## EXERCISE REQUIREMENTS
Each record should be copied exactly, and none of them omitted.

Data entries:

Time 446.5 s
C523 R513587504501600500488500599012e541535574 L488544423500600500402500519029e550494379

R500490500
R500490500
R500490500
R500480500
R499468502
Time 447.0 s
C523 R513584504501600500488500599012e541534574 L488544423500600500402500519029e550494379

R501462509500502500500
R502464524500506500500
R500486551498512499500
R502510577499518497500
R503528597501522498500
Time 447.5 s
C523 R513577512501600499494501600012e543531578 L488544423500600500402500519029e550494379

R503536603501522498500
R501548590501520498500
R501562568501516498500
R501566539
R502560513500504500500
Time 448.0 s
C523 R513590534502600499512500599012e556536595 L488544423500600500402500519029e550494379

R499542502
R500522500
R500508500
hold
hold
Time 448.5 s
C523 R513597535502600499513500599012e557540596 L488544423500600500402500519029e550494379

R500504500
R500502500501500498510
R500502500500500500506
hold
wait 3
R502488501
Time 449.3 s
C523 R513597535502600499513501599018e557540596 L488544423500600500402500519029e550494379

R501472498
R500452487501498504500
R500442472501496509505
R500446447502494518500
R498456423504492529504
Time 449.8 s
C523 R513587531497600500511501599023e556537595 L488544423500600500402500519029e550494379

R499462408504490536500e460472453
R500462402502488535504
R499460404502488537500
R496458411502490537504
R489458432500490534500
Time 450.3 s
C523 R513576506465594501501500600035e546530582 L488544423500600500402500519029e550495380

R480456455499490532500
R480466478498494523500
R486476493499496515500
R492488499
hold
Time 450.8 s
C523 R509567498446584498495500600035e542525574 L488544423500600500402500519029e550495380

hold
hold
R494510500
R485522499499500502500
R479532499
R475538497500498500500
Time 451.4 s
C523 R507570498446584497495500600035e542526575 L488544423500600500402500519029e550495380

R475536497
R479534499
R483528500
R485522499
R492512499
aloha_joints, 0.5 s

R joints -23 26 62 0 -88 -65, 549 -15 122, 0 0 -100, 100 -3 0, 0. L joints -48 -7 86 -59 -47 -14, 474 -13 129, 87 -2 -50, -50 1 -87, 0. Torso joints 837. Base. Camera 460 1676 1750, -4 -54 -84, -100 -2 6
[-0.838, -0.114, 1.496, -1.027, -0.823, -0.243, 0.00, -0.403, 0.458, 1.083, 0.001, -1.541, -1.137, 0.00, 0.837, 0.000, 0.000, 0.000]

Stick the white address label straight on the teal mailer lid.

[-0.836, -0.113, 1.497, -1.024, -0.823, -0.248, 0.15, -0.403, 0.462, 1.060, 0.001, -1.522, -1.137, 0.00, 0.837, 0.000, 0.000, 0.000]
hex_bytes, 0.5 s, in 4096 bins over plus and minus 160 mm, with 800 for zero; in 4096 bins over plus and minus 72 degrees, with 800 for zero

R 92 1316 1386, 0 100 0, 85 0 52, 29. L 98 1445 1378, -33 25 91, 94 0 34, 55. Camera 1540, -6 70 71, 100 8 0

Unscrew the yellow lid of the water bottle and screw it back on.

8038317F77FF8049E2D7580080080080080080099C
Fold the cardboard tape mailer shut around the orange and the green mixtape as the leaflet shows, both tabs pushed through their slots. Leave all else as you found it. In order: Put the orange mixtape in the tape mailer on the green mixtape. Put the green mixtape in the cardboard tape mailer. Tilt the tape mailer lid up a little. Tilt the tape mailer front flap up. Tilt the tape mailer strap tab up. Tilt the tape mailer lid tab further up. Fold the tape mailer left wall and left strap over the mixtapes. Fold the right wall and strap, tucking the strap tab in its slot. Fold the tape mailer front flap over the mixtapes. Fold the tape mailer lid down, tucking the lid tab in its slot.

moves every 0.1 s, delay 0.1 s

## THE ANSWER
Time 446.5 s
C523 R513587504501600500488500599012e541535574 L488544423500600500402500519029e550494379

R500490500
R500490500
R500490500
R500480500
R499468502
Time 447.0 s
C523 R513584504501600500488500599012e541534574 L488544423500600500402500519029e550494379

R501462509500502500500
R502464524500506500500
R500486551498512499500
R502510577499518497500
R503528597501522498500
Time 447.5 s
C523 R513577512501600499494501600012e543531578 L488544423500600500402500519029e550494379

R503536603501522498500
R501548590501520498500
R501562568501516498500
R501566539
R502560513500504500500
Time 448.0 s
C523 R513590534502600499512500599012e556536595 L488544423500600500402500519029e550494379

R499542502
R500522500
R500508500
hold
hold
Time 448.5 s
C523 R513597535502600499513500599012e557540596 L488544423500600500402500519029e550494379

R500504500
R500502500501500498510
R500502500500500500506
hold
wait 3
R502488501
Time 449.3 s
C523 R513597535502600499513501599018e557540596 L488544423500600500402500519029e550494379

R501472498
R500452487501498504500
R500442472501496509505
R500446447502494518500
R498456423504492529504
Time 449.8 s
C523 R513587531497600500511501599023e556537595 L488544423500600500402500519029e550494379

R499462408504490536500e460472453
R500462402502488535504
R499460404502488537500
R496458411502490537504
R489458432500490534500
Time 450.3 s
C523 R513576506465594501501500600035e546530582 L488544423500600500402500519029e550495380

R480456455499490532500
R480466478498494523500
R486476493499496515500
R492488499
hold
Time 450.8 s
C523 R509567498446584498495500600035e542525574 L488544423500600500402500519029e550495380

hold
hold
R494510500
R485522499499500502500
R479532499
R475538497500498500500
Time 451.4 s
C523 R507570498446584497495500600035e542526575 L488544423500600500402500519029e550495380

R475536497
R479534499
R483528500
R485522499
R492512499
aloha_joints, 0.5 s

R joints -23 26 62 0 -88 -65, 549 -15 122, 0 0 -100, 100 -3 0, 0. L joints -48 -7 86 -59 -47 -14, 474 -13 129, 87 -2 -50, -50 1 -87, 0. Torso joints 837. Base. Camera 460 1676 1750, -4 -54 -84, -100 -2 6
[-0.838, -0.114, 1.496, -1.027, -0.823, -0.243, 0.00, -0.403, 0.458, 1.083, 0.001, -1.541, -1.137, 0.00, 0.837, 0.000, 0.000, 0.000]

Stick the white address label straight on the teal mailer lid.

[-0.836, -0.113, 1.497, -1.024, -0.823, -0.248, 0.15, -0.403, 0.462, 1.060, 0.001, -1.522, -1.137, 0.00, 0.837, 0.000, 0.000, 0.000]
hex_bytes, 0.5 s, in 4096 bins over plus and minus 160 mm, with 800 for zero; in 4096 bins over plus and minus 72 degrees, with 800 for zero

R 92 1316 1386, 0 100 0, 85 0 52, 29. L 98 1445 1378, -33 25 91, 94 0 34, 55. Camera 1540, -6 70 71, 100 8 0

Unscrew the yellow lid of the water bottle and screw it back on.

8038317F77FF8049E2D7580080080080080080099C
Fold the cardboard tape mailer shut around the orange and the green mixtape as the leaflet shows, both tabs pushed through their slots. Leave all else as you found it. In order: Put the orange mixtape in the tape mailer on the green mixtape. Put the green mixtape in the cardboard tape mailer. Tilt the tape mailer lid up a little. Tilt the tape mailer front flap up. Tilt the tape mailer strap tab up. Tilt the tape mailer lid tab further up. Fold the tape mailer left wall and left strap over the mixtapes. Fold the right wall and strap, tucking the strap tab in its slot. Fold the tape mailer front flap over the mixtapes. Fold the tape mailer lid down, tucking the lid tab in its slot.

moves every 0.1 s, delay 0.1 s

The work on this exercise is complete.